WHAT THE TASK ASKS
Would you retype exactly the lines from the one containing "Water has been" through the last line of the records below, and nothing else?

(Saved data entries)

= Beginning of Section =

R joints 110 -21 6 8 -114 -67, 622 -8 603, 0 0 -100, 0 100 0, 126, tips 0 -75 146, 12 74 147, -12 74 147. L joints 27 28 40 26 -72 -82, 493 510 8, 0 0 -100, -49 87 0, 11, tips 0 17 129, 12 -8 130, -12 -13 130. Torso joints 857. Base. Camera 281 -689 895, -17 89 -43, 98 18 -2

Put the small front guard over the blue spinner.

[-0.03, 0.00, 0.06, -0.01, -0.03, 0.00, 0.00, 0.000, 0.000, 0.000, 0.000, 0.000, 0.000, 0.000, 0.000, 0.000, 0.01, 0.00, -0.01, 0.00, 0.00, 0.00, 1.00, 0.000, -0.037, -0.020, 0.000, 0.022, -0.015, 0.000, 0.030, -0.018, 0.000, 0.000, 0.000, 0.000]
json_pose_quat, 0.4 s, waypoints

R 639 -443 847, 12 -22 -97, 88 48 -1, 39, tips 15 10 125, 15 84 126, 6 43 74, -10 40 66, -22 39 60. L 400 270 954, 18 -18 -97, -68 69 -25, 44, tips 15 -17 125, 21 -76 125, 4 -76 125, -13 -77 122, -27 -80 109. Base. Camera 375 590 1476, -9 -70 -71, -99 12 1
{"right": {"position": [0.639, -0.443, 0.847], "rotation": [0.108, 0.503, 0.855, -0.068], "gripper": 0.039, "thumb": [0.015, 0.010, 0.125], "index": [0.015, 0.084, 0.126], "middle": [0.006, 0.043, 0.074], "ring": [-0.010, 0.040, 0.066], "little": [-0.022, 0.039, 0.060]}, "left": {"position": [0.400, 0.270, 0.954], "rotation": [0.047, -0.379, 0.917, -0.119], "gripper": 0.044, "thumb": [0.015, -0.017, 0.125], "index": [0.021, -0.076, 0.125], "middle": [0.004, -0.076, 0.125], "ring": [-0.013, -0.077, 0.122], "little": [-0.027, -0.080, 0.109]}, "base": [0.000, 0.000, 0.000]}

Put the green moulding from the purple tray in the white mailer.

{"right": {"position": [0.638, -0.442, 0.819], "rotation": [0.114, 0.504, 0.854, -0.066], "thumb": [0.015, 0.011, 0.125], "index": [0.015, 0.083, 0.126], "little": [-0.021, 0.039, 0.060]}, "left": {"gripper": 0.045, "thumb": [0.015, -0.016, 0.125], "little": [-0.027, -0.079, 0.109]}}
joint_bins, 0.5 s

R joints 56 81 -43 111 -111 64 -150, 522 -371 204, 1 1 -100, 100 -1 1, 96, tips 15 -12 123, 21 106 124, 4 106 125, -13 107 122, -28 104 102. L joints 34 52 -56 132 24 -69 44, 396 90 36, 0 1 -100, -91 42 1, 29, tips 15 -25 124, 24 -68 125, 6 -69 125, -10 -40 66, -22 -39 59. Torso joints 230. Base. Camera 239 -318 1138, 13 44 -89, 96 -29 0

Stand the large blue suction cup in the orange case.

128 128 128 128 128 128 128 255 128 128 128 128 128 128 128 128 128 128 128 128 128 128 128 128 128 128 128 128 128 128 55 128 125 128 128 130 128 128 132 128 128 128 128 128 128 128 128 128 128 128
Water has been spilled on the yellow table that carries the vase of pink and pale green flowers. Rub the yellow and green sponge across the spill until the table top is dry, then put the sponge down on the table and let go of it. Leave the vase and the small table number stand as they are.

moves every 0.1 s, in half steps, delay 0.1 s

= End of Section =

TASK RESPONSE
Water has been spilled on the yellow table that carries the vase of pink and pale green flowers. Rub the yellow and green sponge across the spill until the table top is dry, then put the sponge down on the table and let go of it. Leave the vase and the small table number stand as they are.

moves every 0.1 s, in half steps, delay 0.1 s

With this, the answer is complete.